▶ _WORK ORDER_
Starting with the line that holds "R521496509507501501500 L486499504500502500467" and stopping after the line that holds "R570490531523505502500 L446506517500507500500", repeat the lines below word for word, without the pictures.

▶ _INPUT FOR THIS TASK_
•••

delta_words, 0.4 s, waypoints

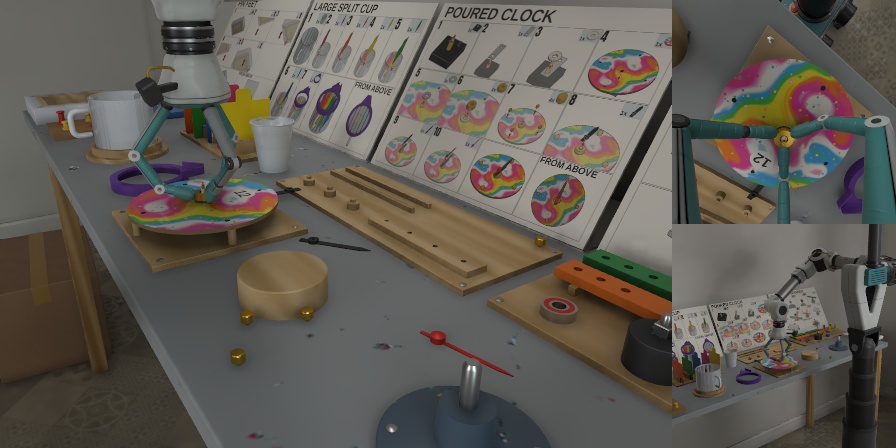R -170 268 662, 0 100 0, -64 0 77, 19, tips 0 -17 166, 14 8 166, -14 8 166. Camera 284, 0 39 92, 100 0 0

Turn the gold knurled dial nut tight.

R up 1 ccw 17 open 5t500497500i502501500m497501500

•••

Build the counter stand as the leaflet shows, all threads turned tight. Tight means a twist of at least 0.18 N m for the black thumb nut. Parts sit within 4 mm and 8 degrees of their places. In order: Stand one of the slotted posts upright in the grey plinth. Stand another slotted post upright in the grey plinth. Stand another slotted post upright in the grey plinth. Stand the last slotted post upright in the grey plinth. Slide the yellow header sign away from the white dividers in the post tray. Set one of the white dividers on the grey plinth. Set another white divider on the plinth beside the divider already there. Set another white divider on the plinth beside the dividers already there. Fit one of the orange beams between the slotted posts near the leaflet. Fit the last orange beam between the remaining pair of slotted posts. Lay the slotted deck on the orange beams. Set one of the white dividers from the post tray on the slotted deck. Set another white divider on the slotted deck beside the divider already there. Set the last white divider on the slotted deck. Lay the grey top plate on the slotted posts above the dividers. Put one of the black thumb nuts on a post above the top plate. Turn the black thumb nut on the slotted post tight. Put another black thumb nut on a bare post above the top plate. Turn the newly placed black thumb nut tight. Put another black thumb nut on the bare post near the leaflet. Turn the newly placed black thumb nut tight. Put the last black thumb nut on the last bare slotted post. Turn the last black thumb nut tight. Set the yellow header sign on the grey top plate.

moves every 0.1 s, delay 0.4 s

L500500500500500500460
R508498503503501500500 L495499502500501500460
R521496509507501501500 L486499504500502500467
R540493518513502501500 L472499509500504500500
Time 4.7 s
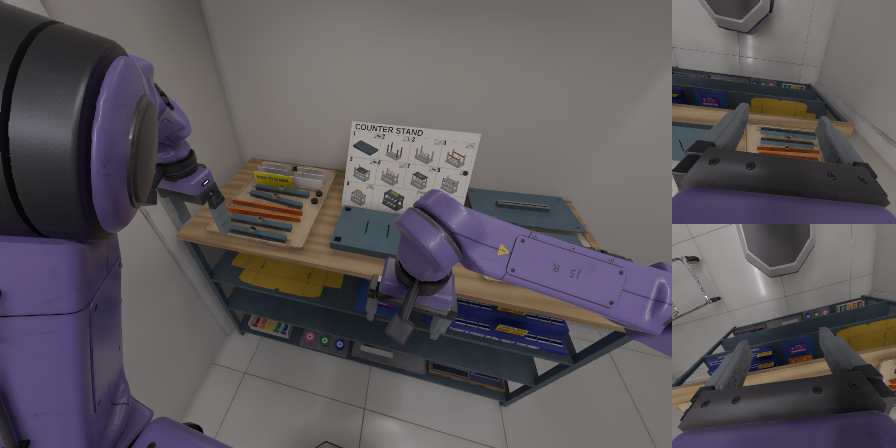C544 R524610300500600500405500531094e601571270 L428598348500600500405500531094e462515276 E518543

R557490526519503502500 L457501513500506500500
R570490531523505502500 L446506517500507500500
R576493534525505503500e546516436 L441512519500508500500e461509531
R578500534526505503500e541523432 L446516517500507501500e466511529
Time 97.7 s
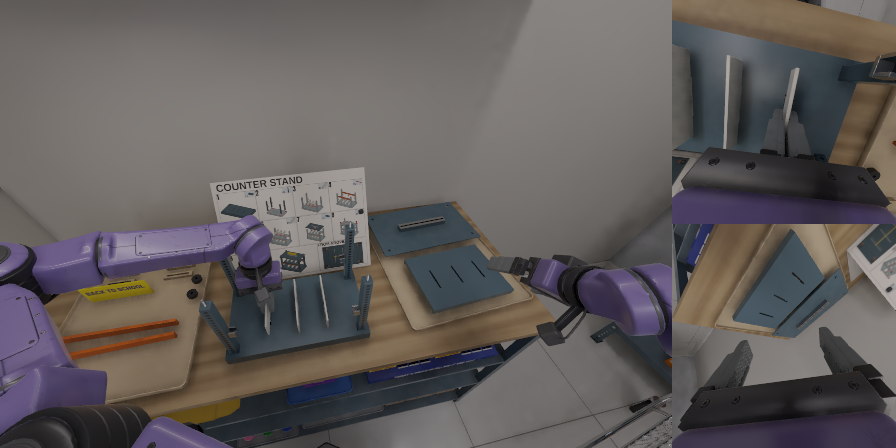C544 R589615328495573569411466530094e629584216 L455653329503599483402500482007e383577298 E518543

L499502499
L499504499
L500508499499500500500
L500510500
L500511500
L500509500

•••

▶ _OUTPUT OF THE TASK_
R521496509507501501500 L486499504500502500467
R540493518513502501500 L472499509500504500500
Time 4.7 s
C544 R524610300500600500405500531094e601571270 L428598348500600500405500531094e462515276 E518543

R557490526519503502500 L457501513500506500500
R570490531523505502500 L446506517500507500500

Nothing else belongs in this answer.